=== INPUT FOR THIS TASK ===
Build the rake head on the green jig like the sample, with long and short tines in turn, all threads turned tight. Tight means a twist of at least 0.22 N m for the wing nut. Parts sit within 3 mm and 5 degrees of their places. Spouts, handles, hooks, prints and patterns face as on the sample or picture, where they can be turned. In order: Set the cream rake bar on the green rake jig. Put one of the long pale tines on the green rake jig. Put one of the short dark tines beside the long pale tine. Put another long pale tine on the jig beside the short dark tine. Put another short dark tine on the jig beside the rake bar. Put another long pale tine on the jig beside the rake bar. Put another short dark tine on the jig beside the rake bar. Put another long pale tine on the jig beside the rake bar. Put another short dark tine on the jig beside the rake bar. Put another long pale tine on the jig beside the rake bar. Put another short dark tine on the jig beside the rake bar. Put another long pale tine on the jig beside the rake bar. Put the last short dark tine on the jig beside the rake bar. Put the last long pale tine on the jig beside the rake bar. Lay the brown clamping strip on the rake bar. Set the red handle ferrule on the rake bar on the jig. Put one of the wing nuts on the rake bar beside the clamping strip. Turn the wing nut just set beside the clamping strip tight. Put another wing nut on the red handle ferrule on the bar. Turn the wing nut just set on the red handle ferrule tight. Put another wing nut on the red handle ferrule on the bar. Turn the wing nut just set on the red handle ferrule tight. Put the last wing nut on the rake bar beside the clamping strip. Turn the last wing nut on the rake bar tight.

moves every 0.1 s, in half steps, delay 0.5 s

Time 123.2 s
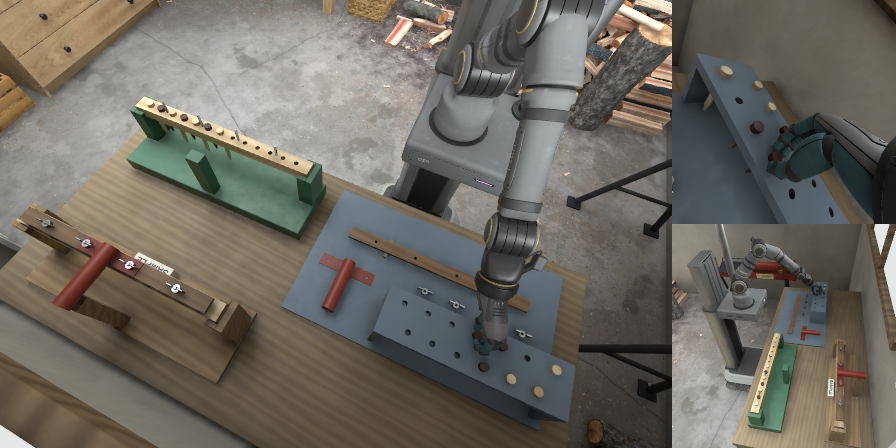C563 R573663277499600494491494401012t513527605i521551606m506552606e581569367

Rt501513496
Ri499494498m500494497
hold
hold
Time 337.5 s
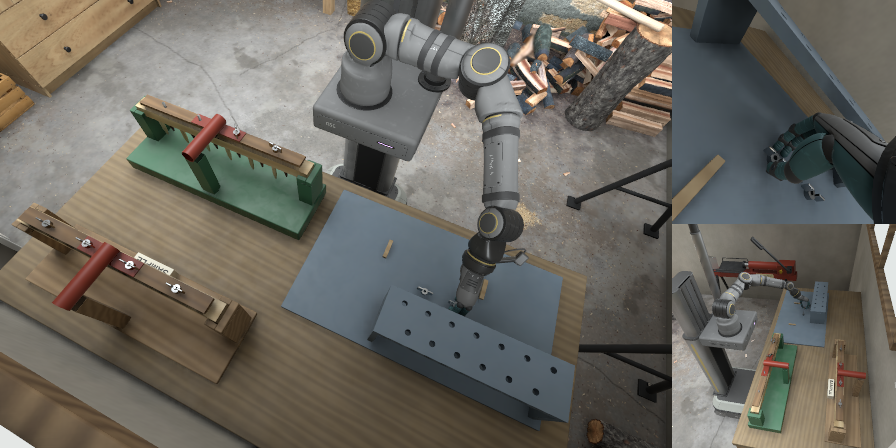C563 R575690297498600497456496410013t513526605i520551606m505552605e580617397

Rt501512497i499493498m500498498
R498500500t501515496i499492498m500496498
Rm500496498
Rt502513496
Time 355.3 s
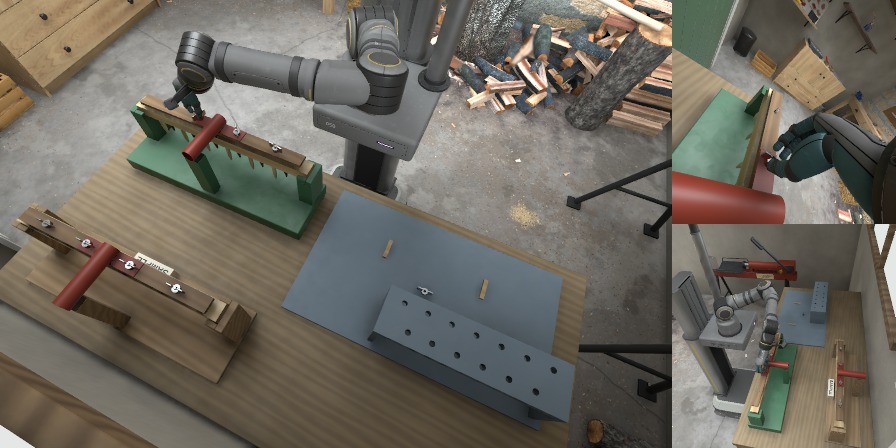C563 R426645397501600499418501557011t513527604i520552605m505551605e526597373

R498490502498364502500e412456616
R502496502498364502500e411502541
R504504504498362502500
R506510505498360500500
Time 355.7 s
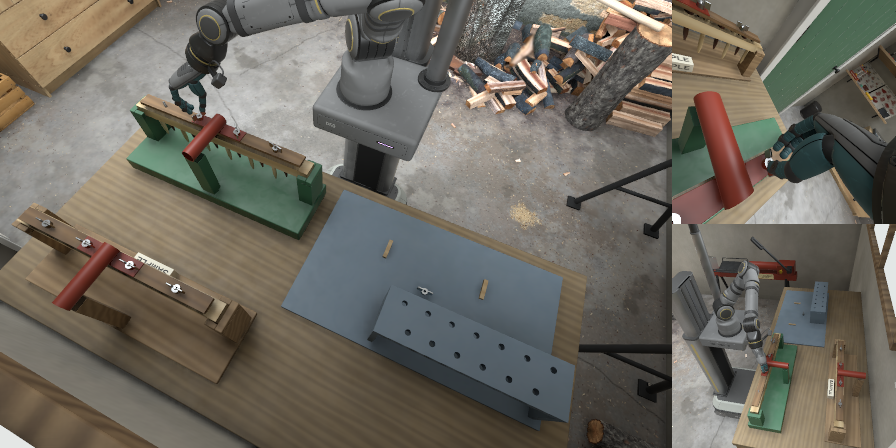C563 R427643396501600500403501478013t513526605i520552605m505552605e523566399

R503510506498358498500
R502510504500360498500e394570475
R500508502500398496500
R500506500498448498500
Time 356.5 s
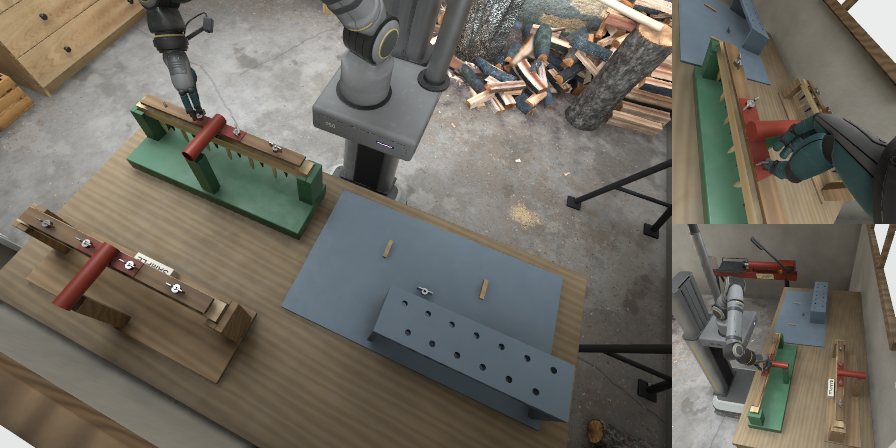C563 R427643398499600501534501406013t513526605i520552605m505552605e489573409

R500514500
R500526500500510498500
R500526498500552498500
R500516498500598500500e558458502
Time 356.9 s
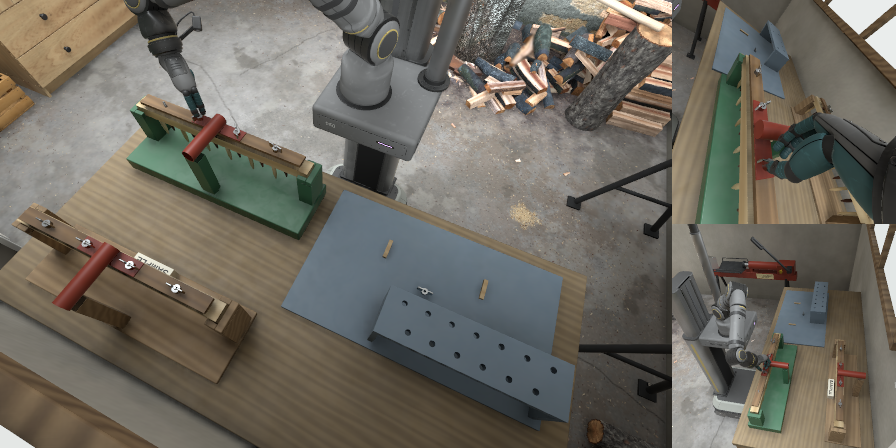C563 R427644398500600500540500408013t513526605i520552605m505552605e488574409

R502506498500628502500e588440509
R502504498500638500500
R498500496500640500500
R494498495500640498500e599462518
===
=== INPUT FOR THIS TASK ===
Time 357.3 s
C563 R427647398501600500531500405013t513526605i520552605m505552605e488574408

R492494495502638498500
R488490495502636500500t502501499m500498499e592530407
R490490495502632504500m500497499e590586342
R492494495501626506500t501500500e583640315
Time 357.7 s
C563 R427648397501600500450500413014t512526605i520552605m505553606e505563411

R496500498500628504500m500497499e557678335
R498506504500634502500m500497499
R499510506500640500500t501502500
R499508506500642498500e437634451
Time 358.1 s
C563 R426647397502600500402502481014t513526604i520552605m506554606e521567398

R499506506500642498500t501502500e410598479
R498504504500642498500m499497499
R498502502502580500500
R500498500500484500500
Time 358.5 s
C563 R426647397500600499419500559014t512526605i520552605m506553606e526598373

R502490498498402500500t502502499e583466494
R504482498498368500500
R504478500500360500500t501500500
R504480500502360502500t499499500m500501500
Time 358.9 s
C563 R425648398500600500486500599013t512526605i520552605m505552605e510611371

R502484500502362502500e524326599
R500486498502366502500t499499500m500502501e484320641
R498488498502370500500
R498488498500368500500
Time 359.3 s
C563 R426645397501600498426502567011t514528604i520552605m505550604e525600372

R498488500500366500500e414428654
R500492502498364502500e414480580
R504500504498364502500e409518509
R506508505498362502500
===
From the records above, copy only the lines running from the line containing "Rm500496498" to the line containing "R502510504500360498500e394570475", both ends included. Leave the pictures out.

Rm500496498
Rt502513496
Time 355.3 s
C563 R426645397501600499418501557011t513527604i520552605m505551605e526597373

R498490502498364502500e412456616
R502496502498364502500e411502541
R504504504498362502500
R506510505498360500500
Time 355.7 s
C563 R427643396501600500403501478013t513526605i520552605m505552605e523566399

R503510506498358498500
R502510504500360498500e394570475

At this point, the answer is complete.